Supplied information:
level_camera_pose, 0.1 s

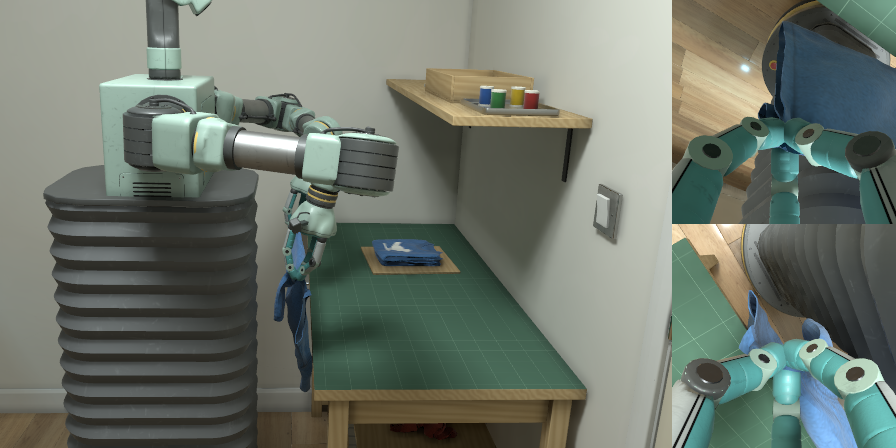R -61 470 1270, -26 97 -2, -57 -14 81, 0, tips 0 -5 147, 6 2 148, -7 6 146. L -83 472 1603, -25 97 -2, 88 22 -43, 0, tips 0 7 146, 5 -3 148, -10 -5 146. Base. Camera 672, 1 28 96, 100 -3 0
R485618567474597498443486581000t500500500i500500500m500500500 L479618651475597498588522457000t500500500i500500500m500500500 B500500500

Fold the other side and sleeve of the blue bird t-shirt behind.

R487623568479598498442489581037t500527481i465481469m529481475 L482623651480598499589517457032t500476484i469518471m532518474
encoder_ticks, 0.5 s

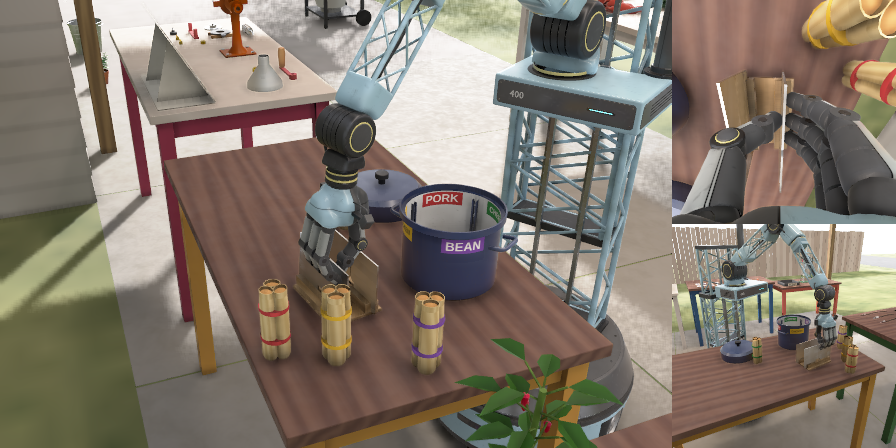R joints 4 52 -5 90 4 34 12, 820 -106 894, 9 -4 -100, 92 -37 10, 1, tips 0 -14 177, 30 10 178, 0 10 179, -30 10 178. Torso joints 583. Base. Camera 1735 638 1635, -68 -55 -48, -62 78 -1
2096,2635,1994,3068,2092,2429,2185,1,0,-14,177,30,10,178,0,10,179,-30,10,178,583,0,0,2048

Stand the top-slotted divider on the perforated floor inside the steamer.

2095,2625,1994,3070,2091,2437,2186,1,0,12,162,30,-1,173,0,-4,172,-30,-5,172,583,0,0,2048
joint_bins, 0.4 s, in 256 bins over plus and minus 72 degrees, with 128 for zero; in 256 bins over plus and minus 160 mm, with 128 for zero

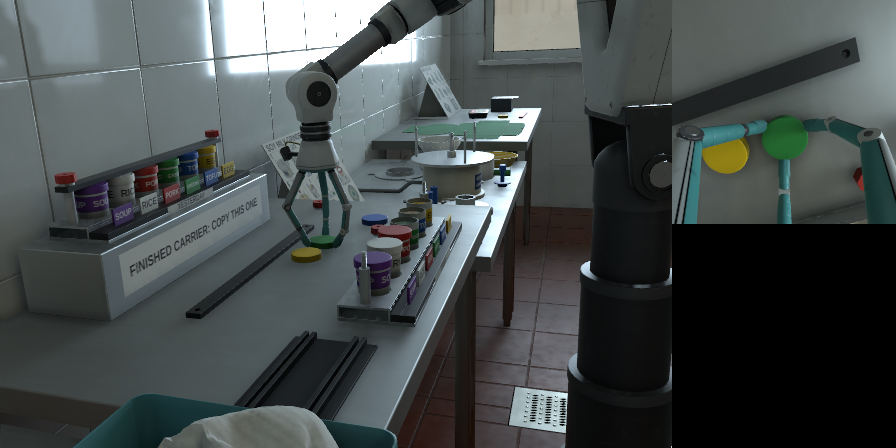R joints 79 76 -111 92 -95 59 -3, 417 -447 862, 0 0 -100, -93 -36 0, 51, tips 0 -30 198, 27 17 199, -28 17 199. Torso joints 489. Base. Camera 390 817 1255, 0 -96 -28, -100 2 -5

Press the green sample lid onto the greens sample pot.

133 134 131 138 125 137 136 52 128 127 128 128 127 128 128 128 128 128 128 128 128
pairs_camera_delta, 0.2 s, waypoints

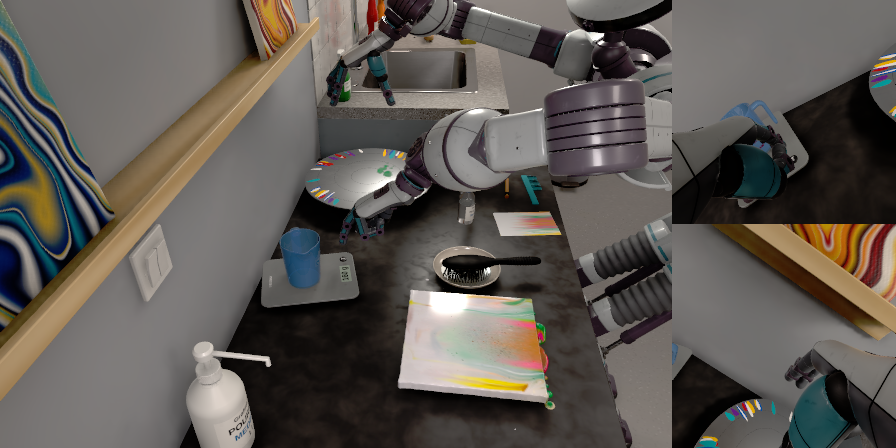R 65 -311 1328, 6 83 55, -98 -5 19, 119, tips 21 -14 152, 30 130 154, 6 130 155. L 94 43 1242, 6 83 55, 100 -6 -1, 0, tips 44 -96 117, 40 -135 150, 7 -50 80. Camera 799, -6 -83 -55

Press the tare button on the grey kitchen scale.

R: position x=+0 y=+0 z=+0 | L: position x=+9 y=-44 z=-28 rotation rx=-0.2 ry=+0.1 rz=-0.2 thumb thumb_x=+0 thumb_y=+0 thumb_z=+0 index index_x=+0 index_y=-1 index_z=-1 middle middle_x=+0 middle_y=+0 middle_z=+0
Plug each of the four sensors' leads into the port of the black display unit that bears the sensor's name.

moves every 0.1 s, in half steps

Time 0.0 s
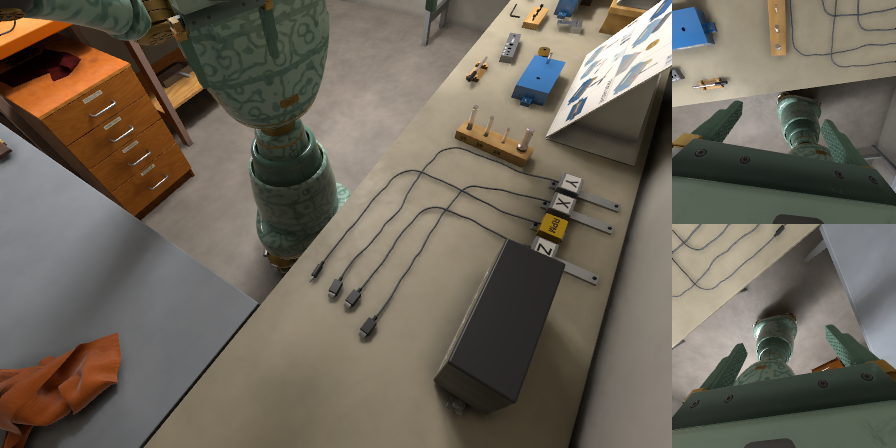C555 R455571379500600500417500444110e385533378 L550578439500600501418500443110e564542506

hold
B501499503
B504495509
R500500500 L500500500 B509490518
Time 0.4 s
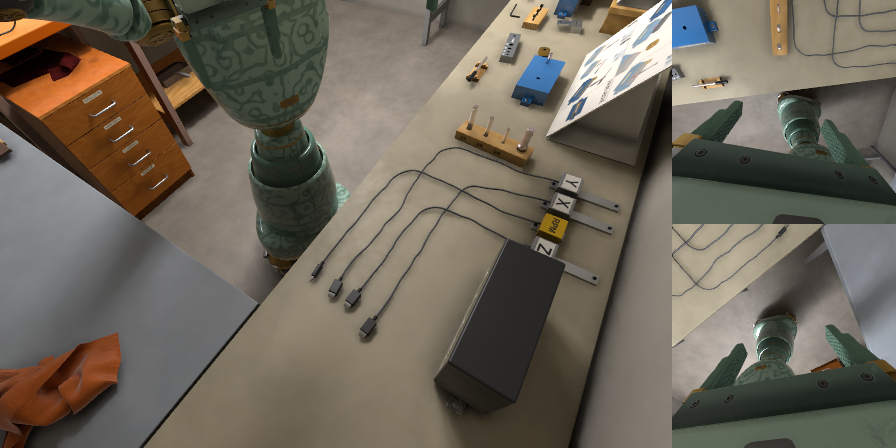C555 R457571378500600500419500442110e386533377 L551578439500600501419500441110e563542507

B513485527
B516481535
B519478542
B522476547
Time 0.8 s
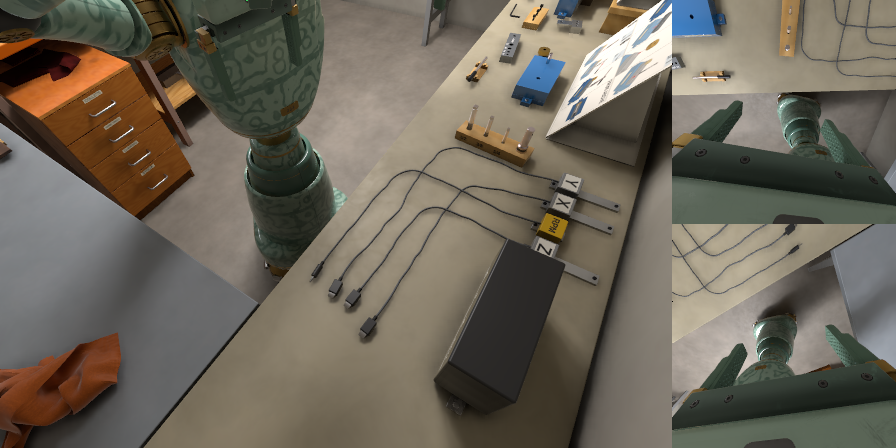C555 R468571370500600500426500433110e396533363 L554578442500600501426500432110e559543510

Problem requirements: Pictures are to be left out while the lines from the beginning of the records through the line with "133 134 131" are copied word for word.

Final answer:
level_camera_pose, 0.1 s

R -61 470 1270, -26 97 -2, -57 -14 81, 0, tips 0 -5 147, 6 2 148, -7 6 146. L -83 472 1603, -25 97 -2, 88 22 -43, 0, tips 0 7 146, 5 -3 148, -10 -5 146. Base. Camera 672, 1 28 96, 100 -3 0
R485618567474597498443486581000t500500500i500500500m500500500 L479618651475597498588522457000t500500500i500500500m500500500 B500500500

Fold the other side and sleeve of the blue bird t-shirt behind.

R487623568479598498442489581037t500527481i465481469m529481475 L482623651480598499589517457032t500476484i469518471m532518474
encoder_ticks, 0.5 s

R joints 4 52 -5 90 4 34 12, 820 -106 894, 9 -4 -100, 92 -37 10, 1, tips 0 -14 177, 30 10 178, 0 10 179, -30 10 178. Torso joints 583. Base. Camera 1735 638 1635, -68 -55 -48, -62 78 -1
2096,2635,1994,3068,2092,2429,2185,1,0,-14,177,30,10,178,0,10,179,-30,10,178,583,0,0,2048

Stand the top-slotted divider on the perforated floor inside the steamer.

2095,2625,1994,3070,2091,2437,2186,1,0,12,162,30,-1,173,0,-4,172,-30,-5,172,583,0,0,2048
joint_bins, 0.4 s, in 256 bins over plus and minus 72 degrees, with 128 for zero; in 256 bins over plus and minus 160 mm, with 128 for zero

R joints 79 76 -111 92 -95 59 -3, 417 -447 862, 0 0 -100, -93 -36 0, 51, tips 0 -30 198, 27 17 199, -28 17 199. Torso joints 489. Base. Camera 390 817 1255, 0 -96 -28, -100 2 -5

Press the green sample lid onto the greens sample pot.

133 134 131 138 125 137 136 52 128 127 128 128 127 128 128 128 128 128 128 128 128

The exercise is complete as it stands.